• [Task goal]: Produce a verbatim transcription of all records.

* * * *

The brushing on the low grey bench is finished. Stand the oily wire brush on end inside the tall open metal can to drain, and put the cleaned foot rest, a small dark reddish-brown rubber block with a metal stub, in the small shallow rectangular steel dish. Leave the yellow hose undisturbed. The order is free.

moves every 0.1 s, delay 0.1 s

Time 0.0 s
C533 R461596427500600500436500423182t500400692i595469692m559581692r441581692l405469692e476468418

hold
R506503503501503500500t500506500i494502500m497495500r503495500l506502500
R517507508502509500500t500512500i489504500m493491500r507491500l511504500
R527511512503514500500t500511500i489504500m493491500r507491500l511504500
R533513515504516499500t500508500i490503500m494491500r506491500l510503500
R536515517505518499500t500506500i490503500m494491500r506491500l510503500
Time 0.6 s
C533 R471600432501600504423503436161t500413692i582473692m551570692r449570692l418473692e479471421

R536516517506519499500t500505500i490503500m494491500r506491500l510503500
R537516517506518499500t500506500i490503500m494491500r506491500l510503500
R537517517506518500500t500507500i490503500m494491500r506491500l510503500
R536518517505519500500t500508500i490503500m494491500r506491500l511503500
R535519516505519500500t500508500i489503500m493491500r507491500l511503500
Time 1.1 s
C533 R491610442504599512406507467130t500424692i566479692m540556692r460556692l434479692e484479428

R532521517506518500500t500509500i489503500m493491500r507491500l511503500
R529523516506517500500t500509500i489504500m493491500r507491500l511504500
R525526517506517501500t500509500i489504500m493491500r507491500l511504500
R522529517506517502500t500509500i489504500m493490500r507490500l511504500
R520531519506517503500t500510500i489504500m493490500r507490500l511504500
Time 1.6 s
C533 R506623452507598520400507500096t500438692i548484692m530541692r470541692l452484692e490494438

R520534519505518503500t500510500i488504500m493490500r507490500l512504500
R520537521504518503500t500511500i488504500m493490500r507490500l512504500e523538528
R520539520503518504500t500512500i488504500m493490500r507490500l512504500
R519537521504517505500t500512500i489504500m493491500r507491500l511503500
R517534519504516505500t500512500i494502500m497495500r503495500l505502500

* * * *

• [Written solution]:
The brushing on the low grey bench is finished. Stand the oily wire brush on end inside the tall open metal can to drain, and put the cleaned foot rest, a small dark reddish-brown rubber block with a metal stub, in the small shallow rectangular steel dish. Leave the yellow hose undisturbed. The order is free.

moves every 0.1 s, delay 0.1 s

Time 0.0 s
C533 R461596427500600500436500423182t500400692i595469692m559581692r441581692l405469692e476468418

hold
R506503503501503500500t500506500i494502500m497495500r503495500l506502500
R517507508502509500500t500512500i489504500m493491500r507491500l511504500
R527511512503514500500t500511500i489504500m493491500r507491500l511504500
R533513515504516499500t500508500i490503500m494491500r506491500l510503500
R536515517505518499500t500506500i490503500m494491500r506491500l510503500
Time 0.6 s
C533 R471600432501600504423503436161t500413692i582473692m551570692r449570692l418473692e479471421

R536516517506519499500t500505500i490503500m494491500r506491500l510503500
R537516517506518499500t500506500i490503500m494491500r506491500l510503500
R537517517506518500500t500507500i490503500m494491500r506491500l510503500
R536518517505519500500t500508500i490503500m494491500r506491500l511503500
R535519516505519500500t500508500i489503500m493491500r507491500l511503500
Time 1.1 s
C533 R491610442504599512406507467130t500424692i566479692m540556692r460556692l434479692e484479428

R532521517506518500500t500509500i489503500m493491500r507491500l511503500
R529523516506517500500t500509500i489504500m493491500r507491500l511504500
R525526517506517501500t500509500i489504500m493491500r507491500l511504500
R522529517506517502500t500509500i489504500m493490500r507490500l511504500
R520531519506517503500t500510500i489504500m493490500r507490500l511504500
Time 1.6 s
C533 R506623452507598520400507500096t500438692i548484692m530541692r470541692l452484692e490494438

R520534519505518503500t500510500i488504500m493490500r507490500l512504500
R520537521504518503500t500511500i488504500m493490500r507490500l512504500e523538528
R520539520503518504500t500512500i488504500m493490500r507490500l512504500
R519537521504517505500t500512500i489504500m493491500r507491500l511503500
R517534519504516505500t500512500i494502500m497495500r503495500l505502500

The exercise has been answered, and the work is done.